The Head of the Church, the Lord Jesus Christ himself, has given instructions in his Word for the style and expression of leadership in his church. He has also given instructions for the proper treatment of leaders in his church. The manner of leadership and the proper treatment of leaders are marks of the submission to Christ and the proper following of the Word of God in the fellowship of the church. This will not show itself in personal charisma, talents or gifts but rather in being like Christ.
The great need of the church today and in all ages is servant leaders who follow the servanthood example of the Lord Jesus. Pray for such leaders to be called and prepared, and for those who are in leadership responsibilities to take up their responsibilities as servant leaders. And pray for a resurgence of servanthood leadership in the body of Christ, by the call and the Spirit of Jesus Christ. And if you are a leader, or you are seeking leadership out of a sense of God’s call, serve faithfully and conscientiously. Live the life of servanthood that God vindicates by giving a place of leadership, blessing and vindication while in leadership.

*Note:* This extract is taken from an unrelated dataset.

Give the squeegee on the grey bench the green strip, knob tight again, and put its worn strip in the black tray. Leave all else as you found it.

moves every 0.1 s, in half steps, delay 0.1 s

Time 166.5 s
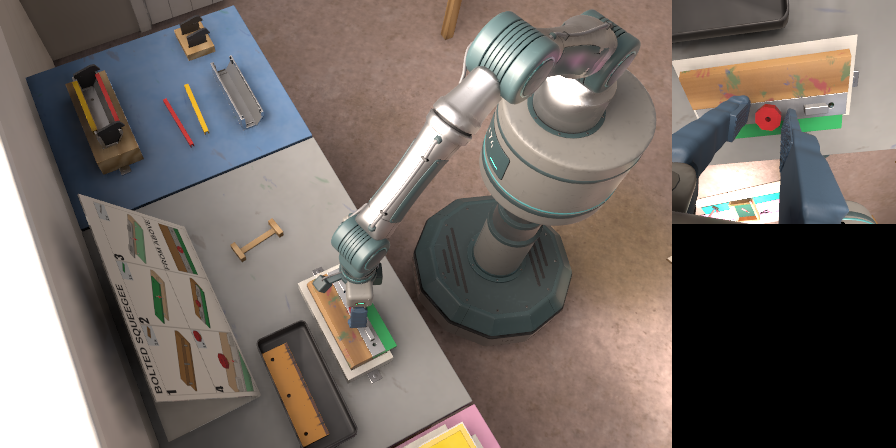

And if you have indulged in spiritual rivalry and tyranny, and have thus walked out of close fellowship with God, even, perhaps, while telling yourself all the time that you were following what you thought God wanted, walk away from that path with all your might. And take the way back to walking closely with Jesus out of these sins of rivalry and tyranny into humility and servanthood. Take the path back to closeness through confession to God and to man of the sins you have committed in your pride, arrogance and rivalry, and attempts to control, manipulate another person in tyranny and not in servanthood love after the example of Jesus Christ. Make that confession in private and in person if possible, or on the phone or in letter,with no excuses, no claims of having good intentions all the time you were attempting to dominate and tyrannize another person into your will – your hot pursuit of what was not the will of God in the life of another person. There is no quick and easy path back to close fellowship with Christ out of what may be years and, for some people, decades of spiritual rivalry and tyranny. Don’t expect instant and complete restoration of the relationships that have been abused and broken on that path but rather live out that attitude of repentance in humility of Christ, and let him provide the healing and reconciliation as you demonstrate deeds that demonstrate true repentance and truly trustworthy character.
For there to be servant leaders, then, the church must also recognize the call, guidance, protection and loving care of God behind his leaders. This calls for doing them no harm in the path of leadership, and even more giving them proper respect as the messengers of God called by God. Avoid the malicious gossip and unloving criticism and undue complaining when they don’t do what you think that they should have done or what you would have done in their situation; that’s wrong toward any brother or sister in Christ as well. But rather forgive, forbear, accept and love them anyway, and receive blessing from their strengths and the blessings they have received from God, and be as merciful toward their shortcomings as you would expect to receive as if you were in the same situation. And pay special attention to make sure that they receive proper financial support for themselves and their families, as servant leaders, since God honors those who follow his Word and who honor his messengers.